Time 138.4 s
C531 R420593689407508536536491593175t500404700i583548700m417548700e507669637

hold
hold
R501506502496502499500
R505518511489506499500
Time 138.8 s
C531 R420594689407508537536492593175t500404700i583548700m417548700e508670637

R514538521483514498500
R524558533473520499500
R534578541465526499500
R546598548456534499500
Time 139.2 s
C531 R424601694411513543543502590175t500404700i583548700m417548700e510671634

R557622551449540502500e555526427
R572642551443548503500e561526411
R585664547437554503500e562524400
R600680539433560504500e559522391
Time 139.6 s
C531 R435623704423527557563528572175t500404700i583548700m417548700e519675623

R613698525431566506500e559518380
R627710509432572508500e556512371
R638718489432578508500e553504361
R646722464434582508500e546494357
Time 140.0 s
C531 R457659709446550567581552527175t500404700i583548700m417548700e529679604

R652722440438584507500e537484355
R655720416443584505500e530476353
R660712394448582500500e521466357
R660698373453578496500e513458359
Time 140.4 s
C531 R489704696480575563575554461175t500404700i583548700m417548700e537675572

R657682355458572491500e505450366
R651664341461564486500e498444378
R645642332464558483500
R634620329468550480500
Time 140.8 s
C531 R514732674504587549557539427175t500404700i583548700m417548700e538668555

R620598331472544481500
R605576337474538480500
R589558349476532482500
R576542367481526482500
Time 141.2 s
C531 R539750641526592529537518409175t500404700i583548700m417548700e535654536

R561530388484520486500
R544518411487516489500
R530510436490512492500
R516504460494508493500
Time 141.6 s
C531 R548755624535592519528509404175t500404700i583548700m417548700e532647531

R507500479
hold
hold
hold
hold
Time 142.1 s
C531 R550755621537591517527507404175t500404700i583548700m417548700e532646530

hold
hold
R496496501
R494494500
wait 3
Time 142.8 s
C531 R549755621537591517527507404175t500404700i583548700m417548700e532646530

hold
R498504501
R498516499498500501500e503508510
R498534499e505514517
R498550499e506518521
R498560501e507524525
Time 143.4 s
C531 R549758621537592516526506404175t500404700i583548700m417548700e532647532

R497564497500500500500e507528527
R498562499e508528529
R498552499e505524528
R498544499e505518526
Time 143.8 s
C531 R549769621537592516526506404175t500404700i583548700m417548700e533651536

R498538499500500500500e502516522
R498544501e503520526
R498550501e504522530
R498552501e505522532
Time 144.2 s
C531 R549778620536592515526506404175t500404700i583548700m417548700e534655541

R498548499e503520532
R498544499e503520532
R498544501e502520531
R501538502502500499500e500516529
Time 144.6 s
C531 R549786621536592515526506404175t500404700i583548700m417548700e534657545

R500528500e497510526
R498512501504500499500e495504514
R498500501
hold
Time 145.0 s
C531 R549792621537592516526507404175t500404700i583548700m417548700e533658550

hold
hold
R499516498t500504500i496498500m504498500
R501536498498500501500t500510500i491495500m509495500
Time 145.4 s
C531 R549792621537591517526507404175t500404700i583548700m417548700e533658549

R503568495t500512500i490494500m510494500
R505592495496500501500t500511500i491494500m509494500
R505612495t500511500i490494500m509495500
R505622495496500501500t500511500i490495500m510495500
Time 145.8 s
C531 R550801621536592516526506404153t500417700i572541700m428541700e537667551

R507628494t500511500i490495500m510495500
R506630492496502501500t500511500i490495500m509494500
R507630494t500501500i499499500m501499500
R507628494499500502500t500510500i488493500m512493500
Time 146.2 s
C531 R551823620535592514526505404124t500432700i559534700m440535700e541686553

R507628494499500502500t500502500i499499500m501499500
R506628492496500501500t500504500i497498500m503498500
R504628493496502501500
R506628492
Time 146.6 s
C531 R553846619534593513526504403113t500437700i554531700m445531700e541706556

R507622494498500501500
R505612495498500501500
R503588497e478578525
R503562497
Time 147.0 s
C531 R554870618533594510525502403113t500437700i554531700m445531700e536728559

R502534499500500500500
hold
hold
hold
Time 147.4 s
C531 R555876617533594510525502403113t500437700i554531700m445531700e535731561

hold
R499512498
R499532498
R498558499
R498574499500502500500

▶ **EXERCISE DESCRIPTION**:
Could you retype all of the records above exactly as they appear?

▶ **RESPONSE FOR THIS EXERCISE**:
Time 138.4 s
C531 R420593689407508536536491593175t500404700i583548700m417548700e507669637

hold
hold
R501506502496502499500
R505518511489506499500
Time 138.8 s
C531 R420594689407508537536492593175t500404700i583548700m417548700e508670637

R514538521483514498500
R524558533473520499500
R534578541465526499500
R546598548456534499500
Time 139.2 s
C531 R424601694411513543543502590175t500404700i583548700m417548700e510671634

R557622551449540502500e555526427
R572642551443548503500e561526411
R585664547437554503500e562524400
R600680539433560504500e559522391
Time 139.6 s
C531 R435623704423527557563528572175t500404700i583548700m417548700e519675623

R613698525431566506500e559518380
R627710509432572508500e556512371
R638718489432578508500e553504361
R646722464434582508500e546494357
Time 140.0 s
C531 R457659709446550567581552527175t500404700i583548700m417548700e529679604

R652722440438584507500e537484355
R655720416443584505500e530476353
R660712394448582500500e521466357
R660698373453578496500e513458359
Time 140.4 s
C531 R489704696480575563575554461175t500404700i583548700m417548700e537675572

R657682355458572491500e505450366
R651664341461564486500e498444378
R645642332464558483500
R634620329468550480500
Time 140.8 s
C531 R514732674504587549557539427175t500404700i583548700m417548700e538668555

R620598331472544481500
R605576337474538480500
R589558349476532482500
R576542367481526482500
Time 141.2 s
C531 R539750641526592529537518409175t500404700i583548700m417548700e535654536

R561530388484520486500
R544518411487516489500
R530510436490512492500
R516504460494508493500
Time 141.6 s
C531 R548755624535592519528509404175t500404700i583548700m417548700e532647531

R507500479
hold
hold
hold
hold
Time 142.1 s
C531 R550755621537591517527507404175t500404700i583548700m417548700e532646530

hold
hold
R496496501
R494494500
wait 3
Time 142.8 s
C531 R549755621537591517527507404175t500404700i583548700m417548700e532646530

hold
R498504501
R498516499498500501500e503508510
R498534499e505514517
R498550499e506518521
R498560501e507524525
Time 143.4 s
C531 R549758621537592516526506404175t500404700i583548700m417548700e532647532

R497564497500500500500e507528527
R498562499e508528529
R498552499e505524528
R498544499e505518526
Time 143.8 s
C531 R549769621537592516526506404175t500404700i583548700m417548700e533651536

R498538499500500500500e502516522
R498544501e503520526
R498550501e504522530
R498552501e505522532
Time 144.2 s
C531 R549778620536592515526506404175t500404700i583548700m417548700e534655541

R498548499e503520532
R498544499e503520532
R498544501e502520531
R501538502502500499500e500516529
Time 144.6 s
C531 R549786621536592515526506404175t500404700i583548700m417548700e534657545

R500528500e497510526
R498512501504500499500e495504514
R498500501
hold
Time 145.0 s
C531 R549792621537592516526507404175t500404700i583548700m417548700e533658550

hold
hold
R499516498t500504500i496498500m504498500
R501536498498500501500t500510500i491495500m509495500
Time 145.4 s
C531 R549792621537591517526507404175t500404700i583548700m417548700e533658549

R503568495t500512500i490494500m510494500
R505592495496500501500t500511500i491494500m509494500
R505612495t500511500i490494500m509495500
R505622495496500501500t500511500i490495500m510495500
Time 145.8 s
C531 R550801621536592516526506404153t500417700i572541700m428541700e537667551

R507628494t500511500i490495500m510495500
R506630492496502501500t500511500i490495500m509494500
R507630494t500501500i499499500m501499500
R507628494499500502500t500510500i488493500m512493500
Time 146.2 s
C531 R551823620535592514526505404124t500432700i559534700m440535700e541686553

R507628494499500502500t500502500i499499500m501499500
R506628492496500501500t500504500i497498500m503498500
R504628493496502501500
R506628492
Time 146.6 s
C531 R553846619534593513526504403113t500437700i554531700m445531700e541706556

R507622494498500501500
R505612495498500501500
R503588497e478578525
R503562497
Time 147.0 s
C531 R554870618533594510525502403113t500437700i554531700m445531700e536728559

R502534499500500500500
hold
hold
hold
Time 147.4 s
C531 R555876617533594510525502403113t500437700i554531700m445531700e535731561

hold
R499512498
R499532498
R498558499
R498574499500502500500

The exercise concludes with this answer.